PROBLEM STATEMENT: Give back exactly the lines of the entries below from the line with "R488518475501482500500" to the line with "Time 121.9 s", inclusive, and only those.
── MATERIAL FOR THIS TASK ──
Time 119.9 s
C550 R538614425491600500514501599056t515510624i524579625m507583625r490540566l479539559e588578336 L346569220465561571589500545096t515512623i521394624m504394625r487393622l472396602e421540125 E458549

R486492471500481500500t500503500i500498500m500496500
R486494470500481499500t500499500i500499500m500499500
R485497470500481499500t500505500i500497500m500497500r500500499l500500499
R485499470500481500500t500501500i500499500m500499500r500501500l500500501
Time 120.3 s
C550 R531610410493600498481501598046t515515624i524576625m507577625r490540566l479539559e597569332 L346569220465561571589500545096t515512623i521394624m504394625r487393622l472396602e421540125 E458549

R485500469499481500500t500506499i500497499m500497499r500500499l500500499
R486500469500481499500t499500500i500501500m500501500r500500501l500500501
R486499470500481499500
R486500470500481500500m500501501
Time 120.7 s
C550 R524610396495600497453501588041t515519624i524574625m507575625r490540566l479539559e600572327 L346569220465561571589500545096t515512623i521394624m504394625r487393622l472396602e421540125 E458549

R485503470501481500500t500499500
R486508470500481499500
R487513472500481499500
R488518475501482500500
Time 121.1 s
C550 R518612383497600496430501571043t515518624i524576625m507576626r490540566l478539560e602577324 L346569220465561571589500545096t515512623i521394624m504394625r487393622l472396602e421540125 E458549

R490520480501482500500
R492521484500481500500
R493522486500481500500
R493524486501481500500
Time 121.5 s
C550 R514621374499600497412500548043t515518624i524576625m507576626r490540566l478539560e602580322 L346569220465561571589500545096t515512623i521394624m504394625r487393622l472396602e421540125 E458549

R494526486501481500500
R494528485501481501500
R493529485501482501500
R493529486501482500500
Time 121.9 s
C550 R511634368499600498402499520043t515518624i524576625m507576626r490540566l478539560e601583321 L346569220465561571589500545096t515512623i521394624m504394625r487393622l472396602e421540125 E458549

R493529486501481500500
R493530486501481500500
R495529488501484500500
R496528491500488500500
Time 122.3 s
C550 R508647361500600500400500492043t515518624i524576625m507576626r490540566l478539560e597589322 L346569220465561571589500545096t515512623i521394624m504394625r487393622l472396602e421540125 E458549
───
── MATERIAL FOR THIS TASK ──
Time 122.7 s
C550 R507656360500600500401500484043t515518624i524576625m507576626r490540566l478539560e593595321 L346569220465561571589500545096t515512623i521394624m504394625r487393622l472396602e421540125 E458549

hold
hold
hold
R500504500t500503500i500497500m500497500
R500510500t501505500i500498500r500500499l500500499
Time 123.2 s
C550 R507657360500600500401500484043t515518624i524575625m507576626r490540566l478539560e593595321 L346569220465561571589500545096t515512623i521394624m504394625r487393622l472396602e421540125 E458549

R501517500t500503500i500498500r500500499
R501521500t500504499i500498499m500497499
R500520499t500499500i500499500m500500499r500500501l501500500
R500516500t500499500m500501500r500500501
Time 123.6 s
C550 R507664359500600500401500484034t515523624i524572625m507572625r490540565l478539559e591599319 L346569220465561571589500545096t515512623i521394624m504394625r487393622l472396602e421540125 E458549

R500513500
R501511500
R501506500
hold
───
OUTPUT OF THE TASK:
R488518475501482500500
Time 121.1 s
C550 R518612383497600496430501571043t515518624i524576625m507576626r490540566l478539560e602577324 L346569220465561571589500545096t515512623i521394624m504394625r487393622l472396602e421540125 E458549

R490520480501482500500
R492521484500481500500
R493522486500481500500
R493524486501481500500
Time 121.5 s
C550 R514621374499600497412500548043t515518624i524576625m507576626r490540566l478539560e602580322 L346569220465561571589500545096t515512623i521394624m504394625r487393622l472396602e421540125 E458549

R494526486501481500500
R494528485501481501500
R493529485501482501500
R493529486501482500500
Time 121.9 s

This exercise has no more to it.